Нет, все-таки я должна написать об этом, хоть и месяц спустя. «Сиротливый запад» был полуудачной попыткой культурного обогащение/просвещения/просто приятного вечера. Я искренне полагала, что на сцене Комиссаржевки «почти комедия» будет зрелищем достойным, лиричным, добрым и т.д.
Спектакль открывался инфернальной картиной: под оглушающий вой сирен четыре странные монахини с фарфоровыми лицами синхронно вырывали страницы из телефонных справочников, совершали над ними некие загадочные манипуляции – посыпали мукой, поливали водой. Они словно бы перемалывали чужие судьбы, эти жутковатые гротескные норны в монашеских рясах - и все это под адские завывания сигналов об артобстреле.
Само действие, к счастью не сопровождавшееся столь «изысканным» аудиофоном, по уровню культурки – вот именно культурки – походило на «Нашу Рашу»: два бомжеобразных персонажа перебрёхивались их своих фанерных комнат-ящиков, употребляя выражения, едва ли допустимые на подмостках, особенно в театре с традициями. Половина зрителей покинула зал, не дожидаясь антракта, менее чувствительные выдержали чуть дольше. Те, кто честно попытался вникнуть в смысл активного обмена пейоративными выражениями, стали свидетелями следующей драмы.
Герои – братья Коннор, жители ирландской глубинки, терпеть друг друга не могут, поэтому любая мелочь – вплоть до цвета кухонной плиты и наличия бороздок на чипсах – вызывает между ними бурную перепалку. Братья являют собой классическую пару: большой тихоня Коулмен, у которого в голове водятся неизвестно какие дьяволы, и мелкий задира Вален, у которого что на уме – то на языке. Их дуэт дополняют малолетняя представительница некой агрессивной субкультуры Герлен, чудо в драных колготках, и пастор Уэлш, тщетно вопиющий в этом аду сквернословия, алкоголизма, распущенности и безысходности о моральных ценностях и добродетели.
При всей пошлости и сумбурности внешнего, глубинный слой постановки достоин внимания и размышлений.
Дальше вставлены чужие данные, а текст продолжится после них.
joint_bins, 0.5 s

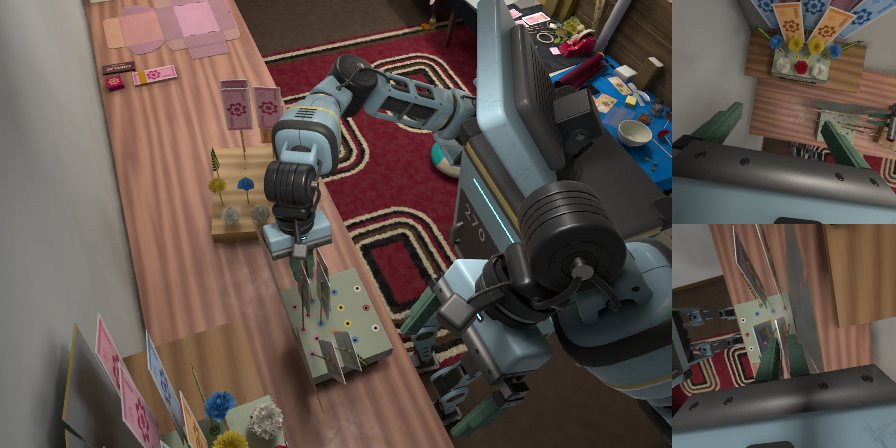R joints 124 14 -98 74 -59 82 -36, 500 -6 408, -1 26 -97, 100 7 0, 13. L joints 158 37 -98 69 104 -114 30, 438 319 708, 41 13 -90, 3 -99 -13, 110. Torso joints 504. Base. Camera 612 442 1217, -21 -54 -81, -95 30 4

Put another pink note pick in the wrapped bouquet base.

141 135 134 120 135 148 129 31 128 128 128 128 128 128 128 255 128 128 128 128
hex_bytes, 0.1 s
Когда персонажи, каждый в свой момент, перестают паясничать, затронутые проповедями – да что там, воплями отчаяния – Уэлша, и по-своему, пусть грубо, упрощенно и обыденно трактуют огромные проблемы – в этом есть что-то почти трогательное. Когда они рассуждают о вере, о посмертной судьбе душе, о соотношении жизни со всеми ее тяготами с освобождающей, но забирающей самое ценное смертью – в такие моменты откровенности они становятся похожи на непослушных, но тем не менее чистых и честных детей. Да, они грязны снаружи – но это лучше, чем грязь внутри. Вся их циничность и грубость – наносная, это защитный панцирь, предохраняющий их от личного и всеобщего одиночества, от «сиротливости». Приобретенная в ходе эволюции наклонность, помогающая выжить в удушающем болоте бесконечного быта. Механизм, так и не развившийся у бедняги Уэлша, покончившего с собой.
В общем, не рубите сплеча, когда речь идет о постановках и людях. В результате они могут оказаться гораздо лучше, чем показались на первый взгляд.